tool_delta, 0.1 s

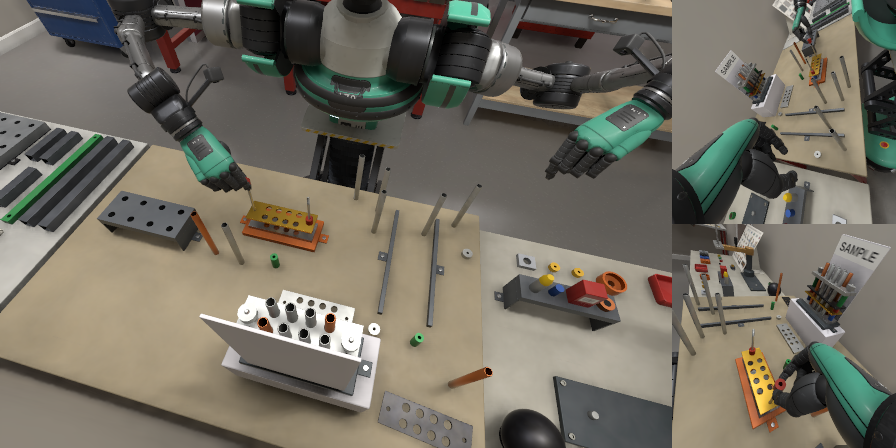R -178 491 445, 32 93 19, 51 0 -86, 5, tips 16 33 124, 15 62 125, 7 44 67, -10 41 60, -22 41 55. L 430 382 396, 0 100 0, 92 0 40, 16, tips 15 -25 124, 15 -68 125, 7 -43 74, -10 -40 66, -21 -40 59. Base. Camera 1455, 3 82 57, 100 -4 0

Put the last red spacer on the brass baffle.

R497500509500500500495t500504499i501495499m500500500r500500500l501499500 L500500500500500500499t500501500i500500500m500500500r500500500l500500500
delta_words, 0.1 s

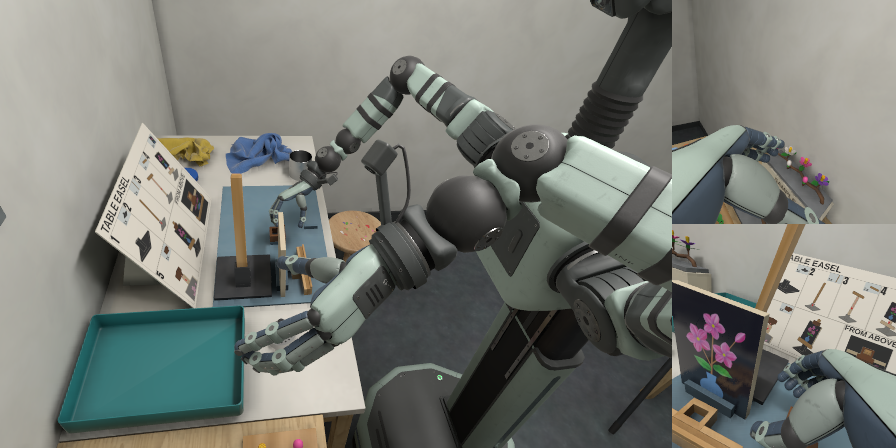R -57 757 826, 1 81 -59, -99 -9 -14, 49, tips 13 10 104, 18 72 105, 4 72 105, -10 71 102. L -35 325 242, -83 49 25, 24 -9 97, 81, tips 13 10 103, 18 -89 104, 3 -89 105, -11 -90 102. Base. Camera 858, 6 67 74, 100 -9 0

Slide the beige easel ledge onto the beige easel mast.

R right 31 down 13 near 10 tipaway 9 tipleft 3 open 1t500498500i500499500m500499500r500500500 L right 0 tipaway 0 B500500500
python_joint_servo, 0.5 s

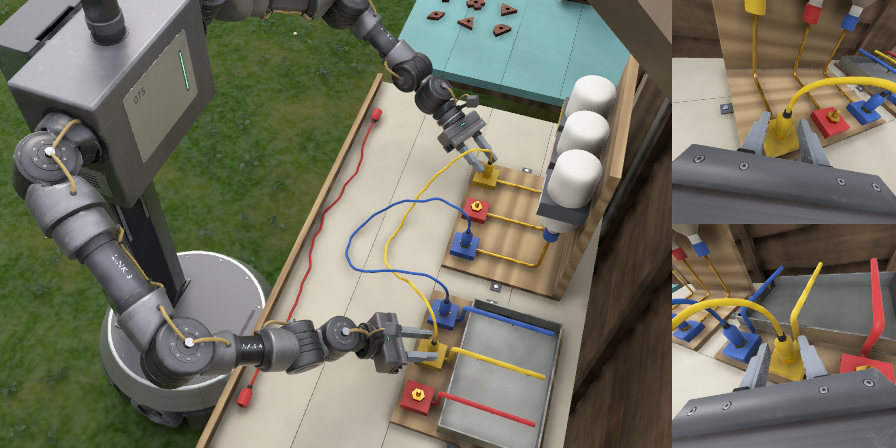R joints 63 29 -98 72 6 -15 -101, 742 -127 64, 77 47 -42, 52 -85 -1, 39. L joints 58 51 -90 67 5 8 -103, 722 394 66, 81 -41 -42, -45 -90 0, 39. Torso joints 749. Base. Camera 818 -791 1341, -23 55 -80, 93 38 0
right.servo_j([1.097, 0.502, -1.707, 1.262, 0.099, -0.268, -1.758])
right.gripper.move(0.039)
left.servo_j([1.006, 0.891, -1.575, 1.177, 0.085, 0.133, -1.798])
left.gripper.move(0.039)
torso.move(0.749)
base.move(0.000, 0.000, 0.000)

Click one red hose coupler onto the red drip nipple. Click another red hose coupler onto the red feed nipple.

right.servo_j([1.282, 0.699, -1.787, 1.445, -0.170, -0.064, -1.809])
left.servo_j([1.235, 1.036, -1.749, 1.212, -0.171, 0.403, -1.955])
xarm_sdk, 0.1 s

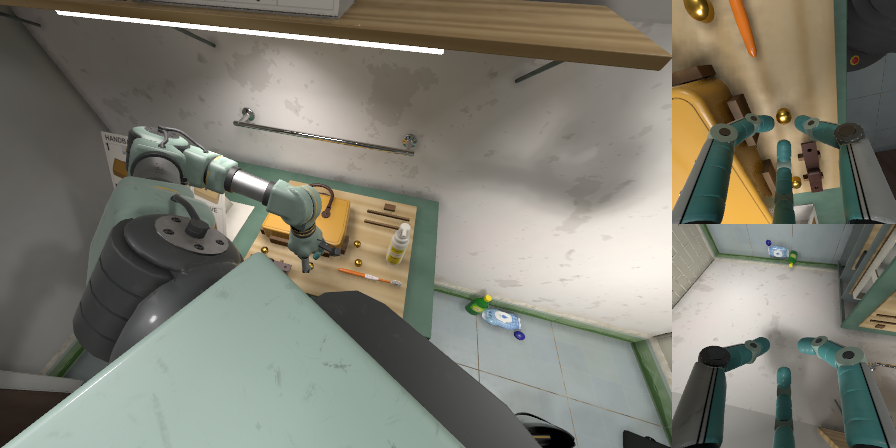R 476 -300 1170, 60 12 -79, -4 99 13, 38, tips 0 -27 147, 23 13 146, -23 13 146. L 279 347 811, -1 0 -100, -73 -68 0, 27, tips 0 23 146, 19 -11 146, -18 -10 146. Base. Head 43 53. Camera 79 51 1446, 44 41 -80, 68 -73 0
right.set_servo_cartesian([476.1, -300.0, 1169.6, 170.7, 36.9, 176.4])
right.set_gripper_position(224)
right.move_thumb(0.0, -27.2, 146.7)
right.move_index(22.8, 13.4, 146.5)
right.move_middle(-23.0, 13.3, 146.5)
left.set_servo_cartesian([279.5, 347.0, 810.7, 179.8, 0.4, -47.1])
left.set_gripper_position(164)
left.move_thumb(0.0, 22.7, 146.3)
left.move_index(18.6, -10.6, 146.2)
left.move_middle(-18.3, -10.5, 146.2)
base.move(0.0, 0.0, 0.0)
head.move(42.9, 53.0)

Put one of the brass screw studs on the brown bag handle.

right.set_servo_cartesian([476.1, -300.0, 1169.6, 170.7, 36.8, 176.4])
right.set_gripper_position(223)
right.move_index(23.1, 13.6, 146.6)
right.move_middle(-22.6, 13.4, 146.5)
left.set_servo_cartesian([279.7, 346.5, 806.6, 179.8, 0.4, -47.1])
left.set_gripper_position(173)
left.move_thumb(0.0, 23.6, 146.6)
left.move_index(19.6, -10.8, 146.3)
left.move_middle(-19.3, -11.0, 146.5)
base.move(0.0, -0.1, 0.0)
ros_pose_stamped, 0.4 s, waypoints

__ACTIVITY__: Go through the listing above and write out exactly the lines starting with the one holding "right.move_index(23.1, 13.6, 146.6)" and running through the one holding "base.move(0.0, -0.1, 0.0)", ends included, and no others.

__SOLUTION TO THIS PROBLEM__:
right.move_index(23.1, 13.6, 146.6)
right.move_middle(-22.6, 13.4, 146.5)
left.set_servo_cartesian([279.7, 346.5, 806.6, 179.8, 0.4, -47.1])
left.set_gripper_position(173)
left.move_thumb(0.0, 23.6, 146.6)
left.move_index(19.6, -10.8, 146.3)
left.move_middle(-19.3, -11.0, 146.5)
base.move(0.0, -0.1, 0.0)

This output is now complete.